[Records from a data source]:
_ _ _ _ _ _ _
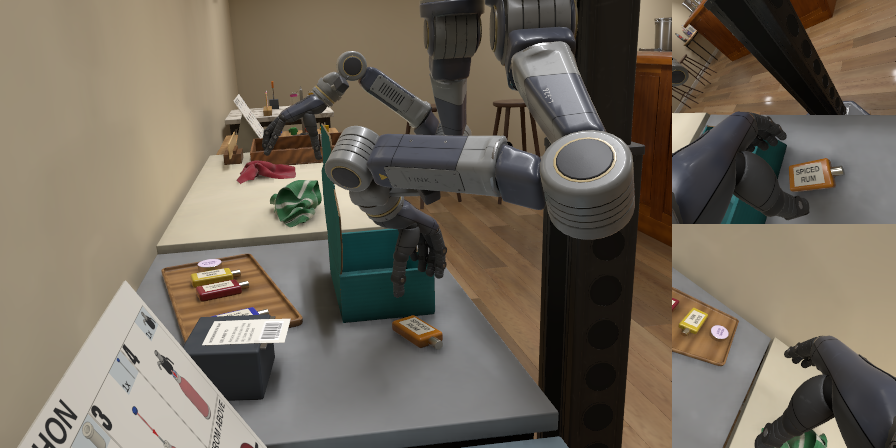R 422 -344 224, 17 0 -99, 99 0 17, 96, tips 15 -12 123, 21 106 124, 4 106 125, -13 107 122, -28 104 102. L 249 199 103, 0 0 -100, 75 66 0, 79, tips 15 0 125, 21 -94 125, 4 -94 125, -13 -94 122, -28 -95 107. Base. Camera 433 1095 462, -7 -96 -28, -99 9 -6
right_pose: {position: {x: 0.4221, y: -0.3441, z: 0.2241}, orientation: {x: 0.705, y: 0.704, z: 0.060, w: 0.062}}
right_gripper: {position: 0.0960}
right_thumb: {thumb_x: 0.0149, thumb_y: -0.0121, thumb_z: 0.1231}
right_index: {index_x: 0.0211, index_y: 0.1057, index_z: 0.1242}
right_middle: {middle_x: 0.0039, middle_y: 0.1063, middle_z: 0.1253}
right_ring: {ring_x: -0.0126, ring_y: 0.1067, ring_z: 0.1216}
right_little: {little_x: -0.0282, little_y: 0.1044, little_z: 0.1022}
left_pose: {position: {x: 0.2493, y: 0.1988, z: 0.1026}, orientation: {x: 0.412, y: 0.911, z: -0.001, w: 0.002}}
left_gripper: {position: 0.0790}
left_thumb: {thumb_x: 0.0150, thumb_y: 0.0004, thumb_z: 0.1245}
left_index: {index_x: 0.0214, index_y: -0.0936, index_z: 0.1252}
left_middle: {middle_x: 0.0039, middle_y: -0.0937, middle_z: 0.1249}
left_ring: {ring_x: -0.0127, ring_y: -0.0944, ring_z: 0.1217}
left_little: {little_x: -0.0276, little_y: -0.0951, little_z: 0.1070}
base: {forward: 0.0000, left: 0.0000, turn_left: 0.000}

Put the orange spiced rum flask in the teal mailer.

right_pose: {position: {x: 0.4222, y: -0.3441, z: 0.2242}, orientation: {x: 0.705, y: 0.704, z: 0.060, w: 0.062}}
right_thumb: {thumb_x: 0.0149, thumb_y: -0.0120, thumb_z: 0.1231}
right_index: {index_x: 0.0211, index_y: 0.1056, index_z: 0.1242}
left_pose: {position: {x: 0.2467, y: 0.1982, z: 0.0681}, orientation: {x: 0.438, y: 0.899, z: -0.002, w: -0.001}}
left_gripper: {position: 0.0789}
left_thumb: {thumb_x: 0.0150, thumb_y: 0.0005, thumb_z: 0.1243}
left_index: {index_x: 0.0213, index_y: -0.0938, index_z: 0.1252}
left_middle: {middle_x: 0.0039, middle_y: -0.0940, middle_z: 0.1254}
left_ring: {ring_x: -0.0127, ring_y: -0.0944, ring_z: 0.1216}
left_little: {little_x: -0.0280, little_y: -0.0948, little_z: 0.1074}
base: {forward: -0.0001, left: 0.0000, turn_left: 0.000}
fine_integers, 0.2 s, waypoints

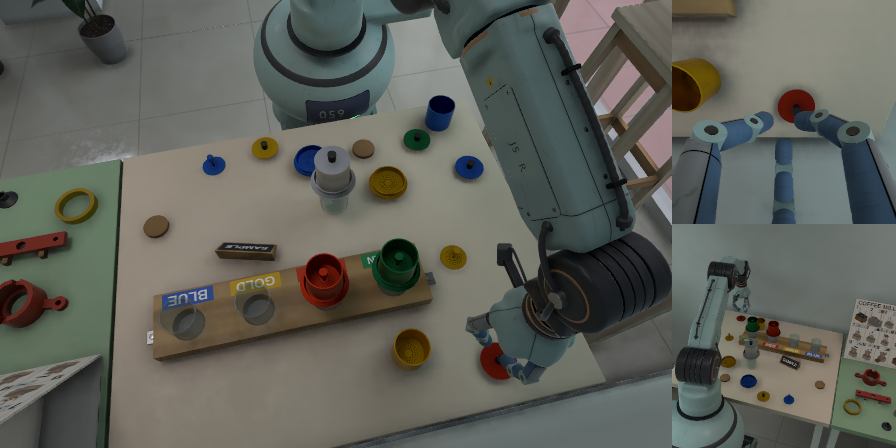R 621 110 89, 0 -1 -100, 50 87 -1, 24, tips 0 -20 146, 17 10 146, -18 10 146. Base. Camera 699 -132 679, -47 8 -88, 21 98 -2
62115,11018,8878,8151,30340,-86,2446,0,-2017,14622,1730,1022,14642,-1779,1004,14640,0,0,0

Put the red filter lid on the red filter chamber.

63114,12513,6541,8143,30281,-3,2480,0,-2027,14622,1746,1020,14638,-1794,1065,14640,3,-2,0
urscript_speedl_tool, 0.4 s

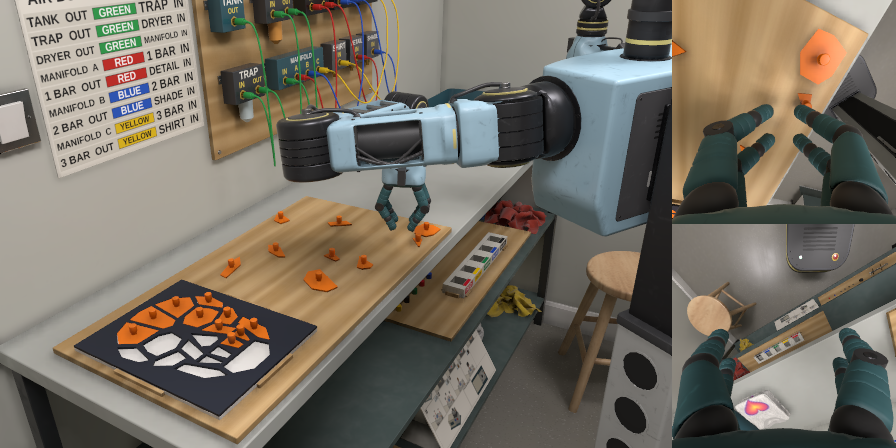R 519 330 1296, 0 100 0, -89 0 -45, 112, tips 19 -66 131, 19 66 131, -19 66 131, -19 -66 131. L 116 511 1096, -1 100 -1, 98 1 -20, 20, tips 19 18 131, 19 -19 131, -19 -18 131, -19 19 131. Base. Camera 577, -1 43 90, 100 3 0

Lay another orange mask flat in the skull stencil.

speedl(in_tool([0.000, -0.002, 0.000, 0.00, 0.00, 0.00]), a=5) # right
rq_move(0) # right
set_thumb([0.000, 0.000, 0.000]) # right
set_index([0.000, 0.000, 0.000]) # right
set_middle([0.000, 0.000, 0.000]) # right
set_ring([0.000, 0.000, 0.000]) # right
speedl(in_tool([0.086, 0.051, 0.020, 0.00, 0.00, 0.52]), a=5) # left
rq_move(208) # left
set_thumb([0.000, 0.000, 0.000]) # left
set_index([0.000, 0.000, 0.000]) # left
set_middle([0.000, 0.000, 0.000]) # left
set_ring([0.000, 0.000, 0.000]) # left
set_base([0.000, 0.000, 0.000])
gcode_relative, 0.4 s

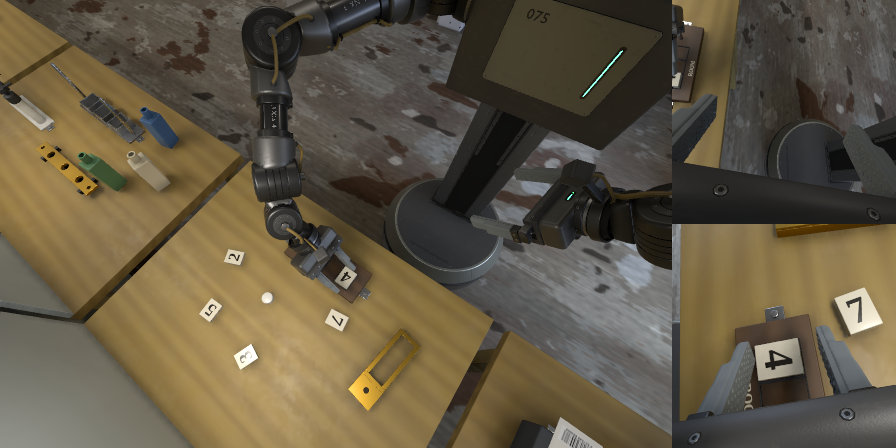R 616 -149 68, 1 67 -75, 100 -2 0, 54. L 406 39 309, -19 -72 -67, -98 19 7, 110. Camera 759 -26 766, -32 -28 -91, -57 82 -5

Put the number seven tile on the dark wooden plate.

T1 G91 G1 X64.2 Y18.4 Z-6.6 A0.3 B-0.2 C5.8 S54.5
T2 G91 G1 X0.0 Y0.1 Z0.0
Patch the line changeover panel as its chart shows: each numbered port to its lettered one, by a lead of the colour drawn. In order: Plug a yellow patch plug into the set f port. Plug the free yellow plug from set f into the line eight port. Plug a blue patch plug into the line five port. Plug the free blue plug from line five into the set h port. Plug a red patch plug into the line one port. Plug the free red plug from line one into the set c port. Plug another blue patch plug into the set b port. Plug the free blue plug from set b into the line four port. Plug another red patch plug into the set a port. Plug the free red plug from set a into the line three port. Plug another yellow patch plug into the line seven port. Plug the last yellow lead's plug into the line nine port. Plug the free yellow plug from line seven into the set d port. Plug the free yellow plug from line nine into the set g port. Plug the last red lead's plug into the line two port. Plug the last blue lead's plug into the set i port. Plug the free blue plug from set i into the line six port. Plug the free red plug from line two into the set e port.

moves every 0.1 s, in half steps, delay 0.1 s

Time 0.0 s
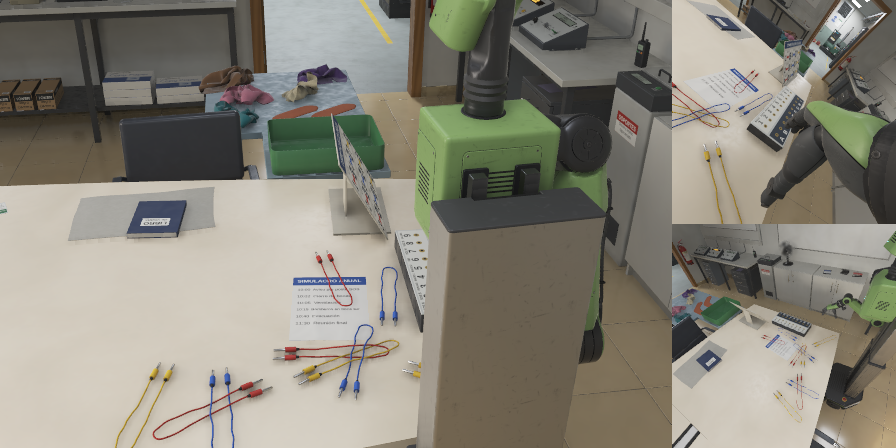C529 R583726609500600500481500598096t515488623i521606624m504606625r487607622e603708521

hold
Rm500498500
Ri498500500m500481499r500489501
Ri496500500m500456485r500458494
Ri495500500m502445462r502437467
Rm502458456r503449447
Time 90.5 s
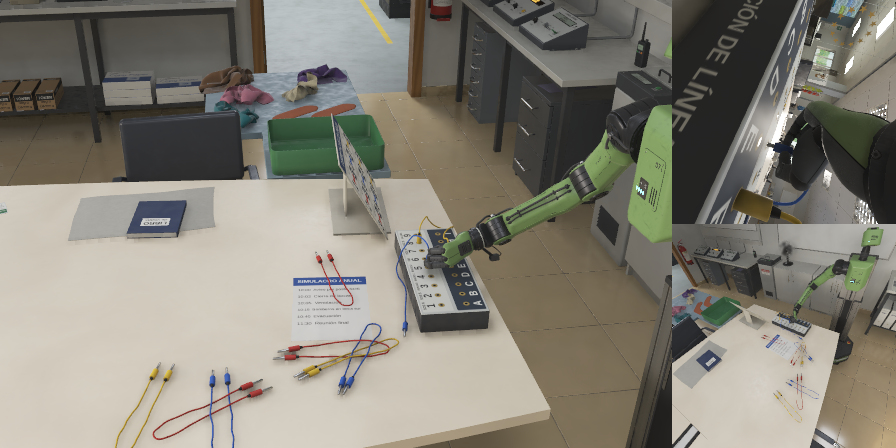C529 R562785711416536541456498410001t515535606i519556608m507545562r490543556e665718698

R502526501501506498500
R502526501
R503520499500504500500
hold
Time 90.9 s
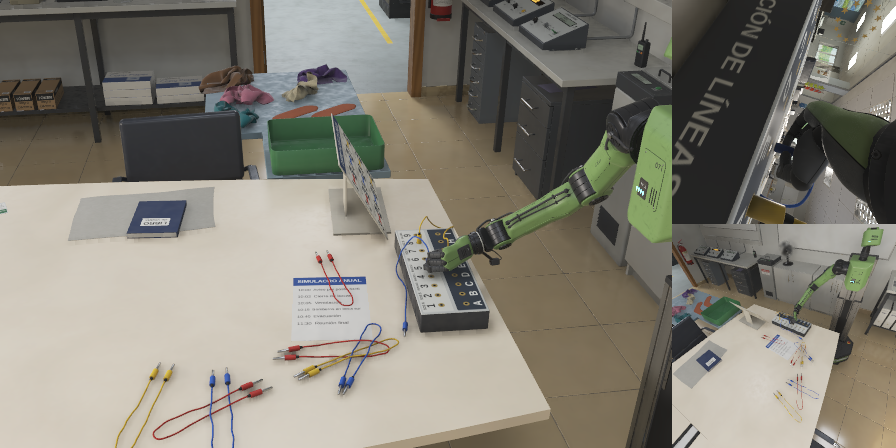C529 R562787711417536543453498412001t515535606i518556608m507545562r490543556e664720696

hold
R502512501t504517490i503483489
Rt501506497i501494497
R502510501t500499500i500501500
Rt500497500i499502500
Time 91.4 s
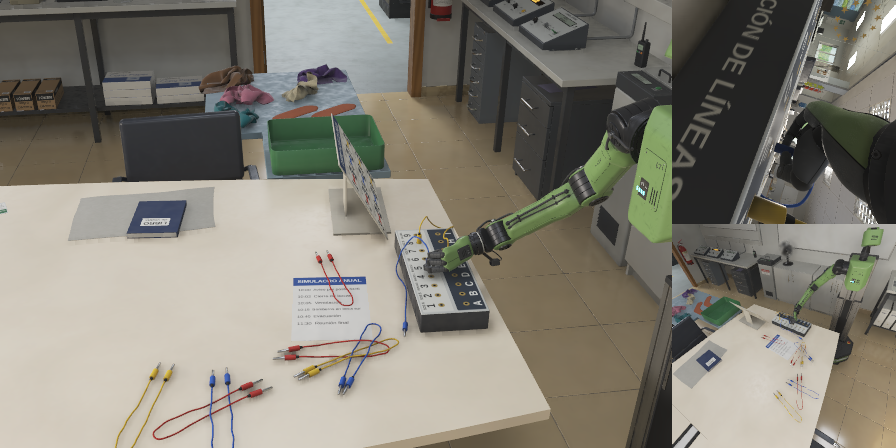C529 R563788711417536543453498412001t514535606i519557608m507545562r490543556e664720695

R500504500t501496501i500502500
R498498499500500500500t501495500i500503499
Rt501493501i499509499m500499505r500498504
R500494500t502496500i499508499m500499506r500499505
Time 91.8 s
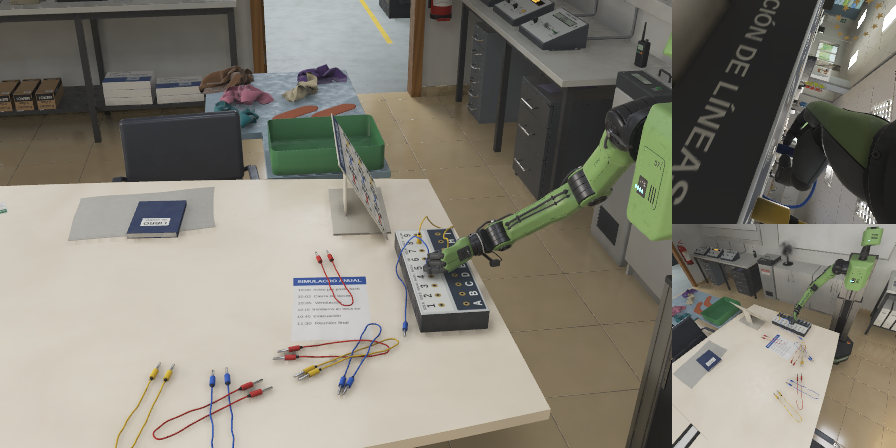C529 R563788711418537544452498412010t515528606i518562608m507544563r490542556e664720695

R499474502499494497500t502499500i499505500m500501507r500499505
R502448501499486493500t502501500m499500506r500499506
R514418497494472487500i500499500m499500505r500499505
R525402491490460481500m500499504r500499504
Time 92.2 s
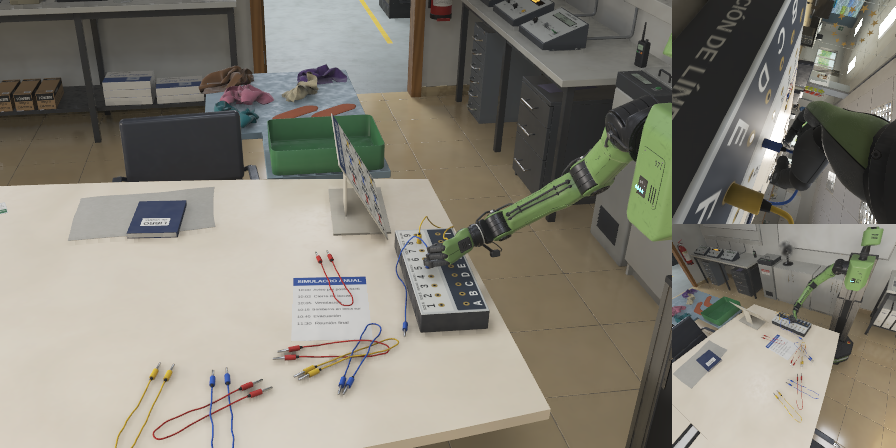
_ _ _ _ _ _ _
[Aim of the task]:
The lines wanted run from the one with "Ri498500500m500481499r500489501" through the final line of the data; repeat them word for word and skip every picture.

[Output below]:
Ri498500500m500481499r500489501
Ri496500500m500456485r500458494
Ri495500500m502445462r502437467
Rm502458456r503449447
Time 90.5 s
C529 R562785711416536541456498410001t515535606i519556608m507545562r490543556e665718698

R502526501501506498500
R502526501
R503520499500504500500
hold
Time 90.9 s
C529 R562787711417536543453498412001t515535606i518556608m507545562r490543556e664720696

hold
R502512501t504517490i503483489
Rt501506497i501494497
R502510501t500499500i500501500
Rt500497500i499502500
Time 91.4 s
C529 R563788711417536543453498412001t514535606i519557608m507545562r490543556e664720695

R500504500t501496501i500502500
R498498499500500500500t501495500i500503499
Rt501493501i499509499m500499505r500498504
R500494500t502496500i499508499m500499506r500499505
Time 91.8 s
C529 R563788711418537544452498412010t515528606i518562608m507544563r490542556e664720695

R499474502499494497500t502499500i499505500m500501507r500499505
R502448501499486493500t502501500m499500506r500499506
R514418497494472487500i500499500m499500505r500499505
R525402491490460481500m500499504r500499504
Time 92.2 s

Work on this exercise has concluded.